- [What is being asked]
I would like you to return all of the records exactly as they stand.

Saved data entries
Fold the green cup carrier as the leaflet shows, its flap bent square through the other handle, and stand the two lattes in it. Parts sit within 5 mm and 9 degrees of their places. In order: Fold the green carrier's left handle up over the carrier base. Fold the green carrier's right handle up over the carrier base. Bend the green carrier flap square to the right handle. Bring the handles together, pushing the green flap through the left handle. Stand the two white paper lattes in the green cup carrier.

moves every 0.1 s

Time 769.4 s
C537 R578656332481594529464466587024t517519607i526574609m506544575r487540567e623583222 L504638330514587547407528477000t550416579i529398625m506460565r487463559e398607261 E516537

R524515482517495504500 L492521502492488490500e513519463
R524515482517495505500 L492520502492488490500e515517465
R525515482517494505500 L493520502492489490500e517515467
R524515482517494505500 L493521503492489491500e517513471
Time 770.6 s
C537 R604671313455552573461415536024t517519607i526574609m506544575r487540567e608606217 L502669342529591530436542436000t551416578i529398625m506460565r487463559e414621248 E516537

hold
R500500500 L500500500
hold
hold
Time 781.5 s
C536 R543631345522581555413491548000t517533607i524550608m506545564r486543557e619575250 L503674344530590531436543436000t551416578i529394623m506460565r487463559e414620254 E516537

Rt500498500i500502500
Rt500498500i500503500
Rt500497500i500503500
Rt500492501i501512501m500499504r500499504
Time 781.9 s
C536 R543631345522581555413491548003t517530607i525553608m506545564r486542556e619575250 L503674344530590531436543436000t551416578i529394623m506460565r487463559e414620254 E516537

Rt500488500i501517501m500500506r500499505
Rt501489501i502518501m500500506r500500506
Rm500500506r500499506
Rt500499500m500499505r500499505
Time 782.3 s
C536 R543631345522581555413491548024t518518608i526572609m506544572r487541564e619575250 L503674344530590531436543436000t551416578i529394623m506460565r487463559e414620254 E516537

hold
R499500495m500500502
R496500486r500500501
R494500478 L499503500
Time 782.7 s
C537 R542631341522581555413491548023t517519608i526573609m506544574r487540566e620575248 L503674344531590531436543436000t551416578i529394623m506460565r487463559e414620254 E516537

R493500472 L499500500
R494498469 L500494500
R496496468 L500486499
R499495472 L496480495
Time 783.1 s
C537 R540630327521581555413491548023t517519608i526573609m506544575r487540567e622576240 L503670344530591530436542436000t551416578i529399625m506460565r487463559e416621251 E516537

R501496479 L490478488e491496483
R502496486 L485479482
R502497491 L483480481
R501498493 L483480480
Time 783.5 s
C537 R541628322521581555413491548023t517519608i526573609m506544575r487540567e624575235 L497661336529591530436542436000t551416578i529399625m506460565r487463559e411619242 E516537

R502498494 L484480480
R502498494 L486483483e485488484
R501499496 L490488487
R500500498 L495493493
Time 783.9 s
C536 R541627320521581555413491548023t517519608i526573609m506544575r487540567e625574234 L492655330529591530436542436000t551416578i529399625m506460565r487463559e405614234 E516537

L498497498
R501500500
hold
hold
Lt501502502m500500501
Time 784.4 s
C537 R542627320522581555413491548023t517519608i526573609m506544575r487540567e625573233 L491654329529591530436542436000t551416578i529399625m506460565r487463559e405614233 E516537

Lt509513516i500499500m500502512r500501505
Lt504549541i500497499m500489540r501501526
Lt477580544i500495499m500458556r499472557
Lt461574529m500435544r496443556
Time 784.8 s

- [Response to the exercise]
Fold the green cup carrier as the leaflet shows, its flap bent square through the other handle, and stand the two lattes in it. Parts sit within 5 mm and 9 degrees of their places. In order: Fold the green carrier's left handle up over the carrier base. Fold the green carrier's right handle up over the carrier base. Bend the green carrier flap square to the right handle. Bring the handles together, pushing the green flap through the left handle. Stand the two white paper lattes in the green cup carrier.

moves every 0.1 s

Time 769.4 s
C537 R578656332481594529464466587024t517519607i526574609m506544575r487540567e623583222 L504638330514587547407528477000t550416579i529398625m506460565r487463559e398607261 E516537

R524515482517495504500 L492521502492488490500e513519463
R524515482517495505500 L492520502492488490500e515517465
R525515482517494505500 L493520502492489490500e517515467
R524515482517494505500 L493521503492489491500e517513471
Time 770.6 s
C537 R604671313455552573461415536024t517519607i526574609m506544575r487540567e608606217 L502669342529591530436542436000t551416578i529398625m506460565r487463559e414621248 E516537

hold
R500500500 L500500500
hold
hold
Time 781.5 s
C536 R543631345522581555413491548000t517533607i524550608m506545564r486543557e619575250 L503674344530590531436543436000t551416578i529394623m506460565r487463559e414620254 E516537

Rt500498500i500502500
Rt500498500i500503500
Rt500497500i500503500
Rt500492501i501512501m500499504r500499504
Time 781.9 s
C536 R543631345522581555413491548003t517530607i525553608m506545564r486542556e619575250 L503674344530590531436543436000t551416578i529394623m506460565r487463559e414620254 E516537

Rt500488500i501517501m500500506r500499505
Rt501489501i502518501m500500506r500500506
Rm500500506r500499506
Rt500499500m500499505r500499505
Time 782.3 s
C536 R543631345522581555413491548024t518518608i526572609m506544572r487541564e619575250 L503674344530590531436543436000t551416578i529394623m506460565r487463559e414620254 E516537

hold
R499500495m500500502
R496500486r500500501
R494500478 L499503500
Time 782.7 s
C537 R542631341522581555413491548023t517519608i526573609m506544574r487540566e620575248 L503674344531590531436543436000t551416578i529394623m506460565r487463559e414620254 E516537

R493500472 L499500500
R494498469 L500494500
R496496468 L500486499
R499495472 L496480495
Time 783.1 s
C537 R540630327521581555413491548023t517519608i526573609m506544575r487540567e622576240 L503670344530591530436542436000t551416578i529399625m506460565r487463559e416621251 E516537

R501496479 L490478488e491496483
R502496486 L485479482
R502497491 L483480481
R501498493 L483480480
Time 783.5 s
C537 R541628322521581555413491548023t517519608i526573609m506544575r487540567e624575235 L497661336529591530436542436000t551416578i529399625m506460565r487463559e411619242 E516537

R502498494 L484480480
R502498494 L486483483e485488484
R501499496 L490488487
R500500498 L495493493
Time 783.9 s
C536 R541627320521581555413491548023t517519608i526573609m506544575r487540567e625574234 L492655330529591530436542436000t551416578i529399625m506460565r487463559e405614234 E516537

L498497498
R501500500
hold
hold
Lt501502502m500500501
Time 784.4 s
C537 R542627320522581555413491548023t517519608i526573609m506544575r487540567e625573233 L491654329529591530436542436000t551416578i529399625m506460565r487463559e405614233 E516537

Lt509513516i500499500m500502512r500501505
Lt504549541i500497499m500489540r501501526
Lt477580544i500495499m500458556r499472557
Lt461574529m500435544r496443556
Time 784.8 s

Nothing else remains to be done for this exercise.